Disappointed but determined, she spotted some dead fronds on the street. The old curandero didn’t say they had to be green. She picked a smaller one and placed it into the car’s back seat, the can of beer in her purse. She drove up Olympic boulevard past factories, vacant lots, and the Olympic Drive-in Theater, right near her own neighborhood. At Sawtelle boulevard, she turned north, drove past the Japanese stores and nurseries, and headed to Santa Monica boulevard.
She saw a parking spot in front of clothing store, the Lucky-U just up the street next to an alley. The grizzled-looking men in wheelchairs watched curiously as she pulled the palm frond from the back seat, her purse hanging, over her arm. She took a can-opener and punched two-holes in the beer can and put it carefully back into her purse to avoid spilling any. She walked up the street and past the men standing in the alley.
Santa Monica boulevard, just down the block from the Lucky-U |
“Sister-in-law!” one called. “What ‘chu doing here?” A question to which he already knew the answer.

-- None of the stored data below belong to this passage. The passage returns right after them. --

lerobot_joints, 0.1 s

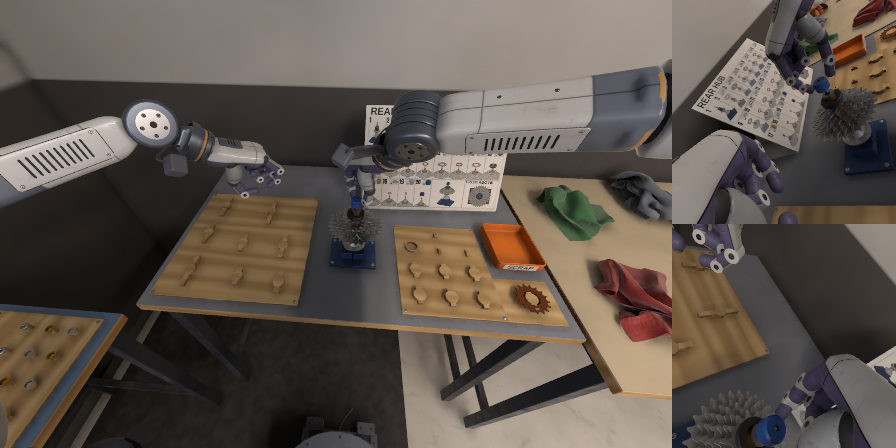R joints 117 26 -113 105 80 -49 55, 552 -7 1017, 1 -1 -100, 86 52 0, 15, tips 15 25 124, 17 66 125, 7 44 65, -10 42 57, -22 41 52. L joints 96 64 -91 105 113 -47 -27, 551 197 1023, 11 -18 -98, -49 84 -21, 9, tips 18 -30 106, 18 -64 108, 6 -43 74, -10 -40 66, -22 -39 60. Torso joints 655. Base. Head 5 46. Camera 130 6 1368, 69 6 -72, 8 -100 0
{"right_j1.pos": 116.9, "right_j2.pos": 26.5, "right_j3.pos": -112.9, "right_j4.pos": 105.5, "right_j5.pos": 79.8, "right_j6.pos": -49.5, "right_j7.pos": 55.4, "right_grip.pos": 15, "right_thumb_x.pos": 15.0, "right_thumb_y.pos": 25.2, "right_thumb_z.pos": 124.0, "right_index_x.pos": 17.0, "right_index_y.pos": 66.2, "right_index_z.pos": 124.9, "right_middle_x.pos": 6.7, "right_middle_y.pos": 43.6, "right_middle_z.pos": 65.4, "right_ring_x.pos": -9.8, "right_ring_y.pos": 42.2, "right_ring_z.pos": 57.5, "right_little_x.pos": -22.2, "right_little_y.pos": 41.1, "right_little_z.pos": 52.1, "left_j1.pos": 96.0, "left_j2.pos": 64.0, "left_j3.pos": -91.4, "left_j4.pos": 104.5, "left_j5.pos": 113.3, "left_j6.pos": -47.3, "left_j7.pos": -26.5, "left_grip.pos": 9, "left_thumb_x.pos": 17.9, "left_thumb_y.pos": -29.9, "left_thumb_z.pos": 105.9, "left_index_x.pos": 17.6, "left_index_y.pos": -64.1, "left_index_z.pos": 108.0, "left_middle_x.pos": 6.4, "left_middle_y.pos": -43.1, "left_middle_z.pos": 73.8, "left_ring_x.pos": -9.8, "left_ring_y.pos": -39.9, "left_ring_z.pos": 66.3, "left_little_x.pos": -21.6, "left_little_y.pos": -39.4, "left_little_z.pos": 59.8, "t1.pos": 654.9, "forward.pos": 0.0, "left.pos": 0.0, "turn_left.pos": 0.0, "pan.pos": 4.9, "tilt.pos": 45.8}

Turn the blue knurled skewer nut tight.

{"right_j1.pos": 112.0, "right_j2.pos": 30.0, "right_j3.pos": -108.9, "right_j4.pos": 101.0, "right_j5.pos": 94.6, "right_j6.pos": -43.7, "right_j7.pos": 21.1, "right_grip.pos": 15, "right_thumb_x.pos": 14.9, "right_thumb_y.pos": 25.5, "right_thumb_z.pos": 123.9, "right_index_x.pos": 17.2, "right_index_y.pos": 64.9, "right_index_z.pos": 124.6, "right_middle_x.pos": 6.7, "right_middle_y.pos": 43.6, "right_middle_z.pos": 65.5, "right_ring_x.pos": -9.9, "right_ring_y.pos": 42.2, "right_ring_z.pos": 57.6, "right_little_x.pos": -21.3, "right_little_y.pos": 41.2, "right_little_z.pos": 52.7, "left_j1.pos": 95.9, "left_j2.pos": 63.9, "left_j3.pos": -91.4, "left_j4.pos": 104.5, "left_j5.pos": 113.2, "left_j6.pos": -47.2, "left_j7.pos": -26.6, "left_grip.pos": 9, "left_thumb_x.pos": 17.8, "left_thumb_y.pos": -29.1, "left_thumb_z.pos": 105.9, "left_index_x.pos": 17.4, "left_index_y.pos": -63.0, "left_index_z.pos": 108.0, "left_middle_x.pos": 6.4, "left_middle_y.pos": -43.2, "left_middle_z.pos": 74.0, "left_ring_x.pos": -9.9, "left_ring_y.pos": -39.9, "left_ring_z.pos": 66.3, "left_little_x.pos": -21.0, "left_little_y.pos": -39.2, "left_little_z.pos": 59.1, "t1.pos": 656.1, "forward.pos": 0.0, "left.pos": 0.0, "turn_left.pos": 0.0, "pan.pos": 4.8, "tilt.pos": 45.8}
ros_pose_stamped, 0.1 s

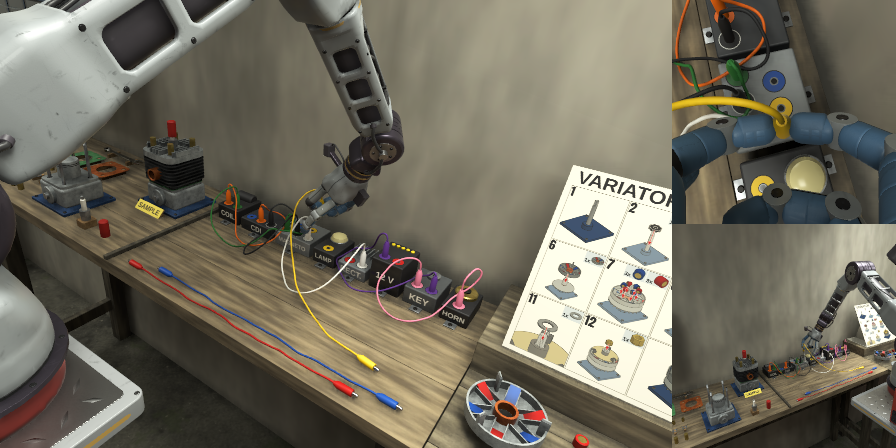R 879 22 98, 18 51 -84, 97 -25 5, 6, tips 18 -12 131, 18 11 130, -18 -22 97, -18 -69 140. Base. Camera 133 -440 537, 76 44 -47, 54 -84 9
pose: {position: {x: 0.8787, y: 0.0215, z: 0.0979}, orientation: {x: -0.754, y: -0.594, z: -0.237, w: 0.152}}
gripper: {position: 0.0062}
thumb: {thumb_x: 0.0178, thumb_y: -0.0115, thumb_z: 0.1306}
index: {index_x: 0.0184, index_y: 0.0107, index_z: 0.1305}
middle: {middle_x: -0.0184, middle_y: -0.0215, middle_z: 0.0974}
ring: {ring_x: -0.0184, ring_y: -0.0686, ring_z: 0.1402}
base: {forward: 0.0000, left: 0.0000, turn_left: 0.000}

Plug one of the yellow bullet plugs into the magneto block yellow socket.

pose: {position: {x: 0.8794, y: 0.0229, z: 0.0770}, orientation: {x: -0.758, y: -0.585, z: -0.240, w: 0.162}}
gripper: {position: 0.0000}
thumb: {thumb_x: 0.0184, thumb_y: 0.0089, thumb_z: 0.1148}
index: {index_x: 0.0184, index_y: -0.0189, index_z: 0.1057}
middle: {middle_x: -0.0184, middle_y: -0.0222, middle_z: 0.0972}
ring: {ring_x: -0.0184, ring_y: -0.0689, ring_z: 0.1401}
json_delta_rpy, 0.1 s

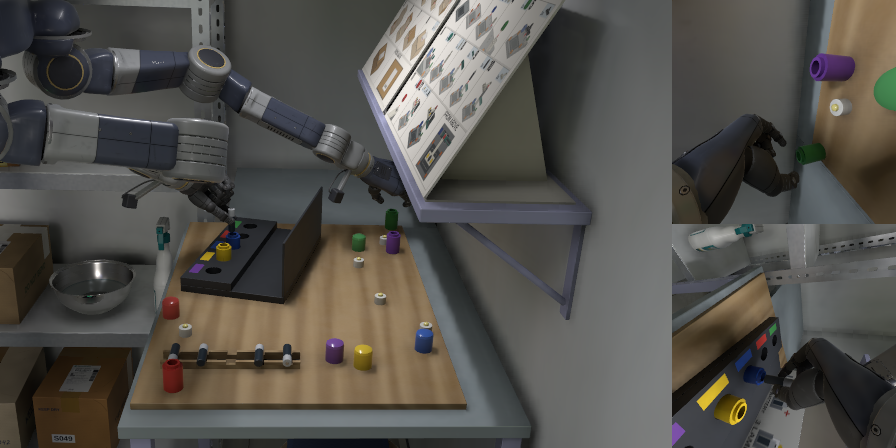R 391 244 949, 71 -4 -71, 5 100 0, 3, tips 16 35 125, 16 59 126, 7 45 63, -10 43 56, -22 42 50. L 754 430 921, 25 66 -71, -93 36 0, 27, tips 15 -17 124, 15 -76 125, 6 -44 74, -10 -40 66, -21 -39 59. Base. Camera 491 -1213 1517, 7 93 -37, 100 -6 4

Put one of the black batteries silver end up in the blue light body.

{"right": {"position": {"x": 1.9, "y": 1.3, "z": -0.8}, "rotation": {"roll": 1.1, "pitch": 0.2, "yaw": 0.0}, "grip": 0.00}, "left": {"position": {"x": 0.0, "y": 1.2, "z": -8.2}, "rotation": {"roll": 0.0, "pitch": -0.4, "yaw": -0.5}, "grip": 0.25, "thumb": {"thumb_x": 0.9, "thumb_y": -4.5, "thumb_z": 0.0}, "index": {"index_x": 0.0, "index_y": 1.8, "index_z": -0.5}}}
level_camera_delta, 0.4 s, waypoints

She asked if they’d seen her husband. They pointed to a chair at the crowded bar, where he sat among a group of men, his back to her. She wasted no time. She gripped the palm frond, dragged it behind her and moved close to her husband. Just as she was about to hit him with the hard, dried frond, she forgot whether the curandero had told her to first pour the beer over her husband’s head and then hit him with the palm frond or the other way around. Dismissing her dilemma, she grasped the palm frond tightly, lifted it high, brought it down on his head, and started beating him. He turned, raising his arms to protect himself, not really sure from what. When he saw her, he figured she must really be mad at him this time. He started pulling bills out his pocket, thinking it was the money she was after.
She took the can of beer to pour over his head, but the barstool was too high. The beer ran down her arm and soaked her blouse. She tried splashing him with the beer, but the liquid was flying everywhere, wetting the other guys at the bar. Nobody could figure out what she was doing. At this point, she ordered her husband to give her what was left from his work check, pushed it into her purse, and walked calmly out the door, her brother-in-law escorting her to the car
As she told me this story, some 60 years later, her husband, now an old man losing his eyesight but becoming a good listener, came into the room. He raised an eyebrow.
He said, "You keep telling everybody that story. You never did do that."
“I did too. You just don't remember."
“You did not.”
“Yes, I did. I think I even cracked an egg over your head, or maybe I forgot the egg. Besides, you stopped drinking, didn’t you?”
“Not because of that.”
"You don't know that."
They both broke into laughter.
Whether the story was true, or how much of it was true, we will leave to their memories.
True or not, we have heard similar stories about the life and times of the young Mexican families during that time in West LA. One thing for sure, they worked hard to raise their families and relied on each other, the men and the women, to make it a good life!